Le tableau, une archive de la création : l’exemple du Bleu de Prusse à Paris au XVIIIe siècle
par Charlotte Guichard (IHMC, CNRS/ENS)
Cette communication propose d’envisager le tableau non pas de manière esthétique ou seulement formelle, mais comme un objet matériel et une archive documentaire, dépositaire des traces picturales et des manières de faire qui ont présidé à sa réalisation — en ce sens, révélateur des choix opérés par les artistes au moment du processus créatif.

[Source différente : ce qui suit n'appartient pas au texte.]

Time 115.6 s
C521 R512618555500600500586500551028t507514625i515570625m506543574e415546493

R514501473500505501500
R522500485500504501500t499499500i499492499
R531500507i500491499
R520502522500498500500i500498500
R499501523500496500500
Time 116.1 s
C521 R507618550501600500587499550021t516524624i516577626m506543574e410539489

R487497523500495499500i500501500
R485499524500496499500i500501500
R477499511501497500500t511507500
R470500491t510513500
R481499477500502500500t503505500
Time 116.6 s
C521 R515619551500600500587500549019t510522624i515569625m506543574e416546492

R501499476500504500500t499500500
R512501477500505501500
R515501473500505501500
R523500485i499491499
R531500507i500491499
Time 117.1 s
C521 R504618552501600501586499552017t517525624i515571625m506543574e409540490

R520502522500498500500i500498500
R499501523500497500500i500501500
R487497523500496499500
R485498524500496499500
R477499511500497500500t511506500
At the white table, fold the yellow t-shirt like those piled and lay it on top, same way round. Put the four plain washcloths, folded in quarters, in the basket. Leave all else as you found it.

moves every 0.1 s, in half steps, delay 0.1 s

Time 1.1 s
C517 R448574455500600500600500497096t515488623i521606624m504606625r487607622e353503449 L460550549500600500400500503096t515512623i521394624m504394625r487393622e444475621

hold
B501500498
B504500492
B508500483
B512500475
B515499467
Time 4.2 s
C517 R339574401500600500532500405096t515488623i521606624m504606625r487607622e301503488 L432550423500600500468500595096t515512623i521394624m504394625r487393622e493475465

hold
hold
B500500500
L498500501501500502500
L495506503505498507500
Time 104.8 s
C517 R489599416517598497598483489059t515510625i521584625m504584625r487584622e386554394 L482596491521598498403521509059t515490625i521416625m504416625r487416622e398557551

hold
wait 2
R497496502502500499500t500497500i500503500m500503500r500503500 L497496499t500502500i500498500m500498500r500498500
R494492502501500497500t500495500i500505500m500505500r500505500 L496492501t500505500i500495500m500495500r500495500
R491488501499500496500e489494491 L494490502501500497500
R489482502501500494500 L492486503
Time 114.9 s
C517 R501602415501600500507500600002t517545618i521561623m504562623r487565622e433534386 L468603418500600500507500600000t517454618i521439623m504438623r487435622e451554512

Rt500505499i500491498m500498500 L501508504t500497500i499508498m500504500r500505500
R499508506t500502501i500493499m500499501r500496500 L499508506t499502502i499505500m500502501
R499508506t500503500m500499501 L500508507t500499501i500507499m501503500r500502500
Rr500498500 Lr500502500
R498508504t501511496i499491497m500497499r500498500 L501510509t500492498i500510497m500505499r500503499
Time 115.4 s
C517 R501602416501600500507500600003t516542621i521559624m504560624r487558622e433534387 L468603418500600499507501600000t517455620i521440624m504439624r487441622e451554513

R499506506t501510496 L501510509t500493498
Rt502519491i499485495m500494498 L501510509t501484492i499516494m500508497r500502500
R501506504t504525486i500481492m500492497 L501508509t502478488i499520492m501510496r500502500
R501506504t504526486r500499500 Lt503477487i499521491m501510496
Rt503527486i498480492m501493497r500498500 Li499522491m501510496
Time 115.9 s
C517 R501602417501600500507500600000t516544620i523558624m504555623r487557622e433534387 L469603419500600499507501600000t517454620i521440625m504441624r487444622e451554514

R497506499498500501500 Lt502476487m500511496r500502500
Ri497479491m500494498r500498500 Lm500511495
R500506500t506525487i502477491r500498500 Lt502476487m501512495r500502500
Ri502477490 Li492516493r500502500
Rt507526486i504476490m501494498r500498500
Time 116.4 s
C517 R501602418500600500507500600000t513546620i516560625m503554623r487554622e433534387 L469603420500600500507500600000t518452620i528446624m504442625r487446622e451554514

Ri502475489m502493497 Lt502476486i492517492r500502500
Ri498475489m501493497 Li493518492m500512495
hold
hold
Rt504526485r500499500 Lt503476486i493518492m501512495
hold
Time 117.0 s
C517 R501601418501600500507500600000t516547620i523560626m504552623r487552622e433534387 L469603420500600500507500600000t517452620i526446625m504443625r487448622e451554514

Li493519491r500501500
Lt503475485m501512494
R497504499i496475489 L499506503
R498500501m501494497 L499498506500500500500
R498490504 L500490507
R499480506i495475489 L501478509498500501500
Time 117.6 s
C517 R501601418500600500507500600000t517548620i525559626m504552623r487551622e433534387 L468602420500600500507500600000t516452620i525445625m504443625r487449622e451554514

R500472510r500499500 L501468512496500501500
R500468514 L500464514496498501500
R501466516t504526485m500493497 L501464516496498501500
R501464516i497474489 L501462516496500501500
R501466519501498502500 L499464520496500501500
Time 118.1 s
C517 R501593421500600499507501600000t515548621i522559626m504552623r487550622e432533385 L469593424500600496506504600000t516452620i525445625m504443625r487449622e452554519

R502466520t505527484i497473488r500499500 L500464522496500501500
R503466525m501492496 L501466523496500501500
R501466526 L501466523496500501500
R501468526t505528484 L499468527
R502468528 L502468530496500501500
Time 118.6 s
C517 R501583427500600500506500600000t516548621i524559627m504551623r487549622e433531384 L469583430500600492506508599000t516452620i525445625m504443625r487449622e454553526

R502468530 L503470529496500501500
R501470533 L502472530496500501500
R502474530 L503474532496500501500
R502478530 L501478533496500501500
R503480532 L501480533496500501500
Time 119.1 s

Dans un dialogue avec les sciences du patrimoine et de la conservation, elle s’interrogera sur la manière dont les données collectées aujourd’hui sur les tableaux conservés dans les musées (données physico-chimiques croisées avec des sources historiques) peuvent contribuer à une histoire renouvelée de la création en art. On prendra l’exemple d’un pigment nouveau, appelé Bleu de Prusse, inventé au XVIIIe siècle pour servir de substitut ou de complément à d’autres pigments anciens (outremer, smalt). Suivre les traces de ce pigment nous permettra de comprendre les conditions de l’invention de ce pigment et les collaborations intenses mais méconnues entre artistes, apothicaires et chimistes ; les raisons des choix opérés par les artistes en matière de pigment (coût, couleur, valeur symbolique) et sur lesquels les sources historiques sont rares, et enfin la diffusion de ce pigment dans les milieux artistiques et industriels parisiens à un moment d’intenses innovations dans le monde de la couleur. Cette communication présentera les résultats d’une enquête récente, menée en collaboration avec Hannah Williams (Queen Mary Un.) et Anne-Solenn Le Hô (C2RMF), en partenariat avec le C2RMF, grâce à un financement du DIM Matériaux anciens et patrimoniaux, et publiée dans Art History (2023).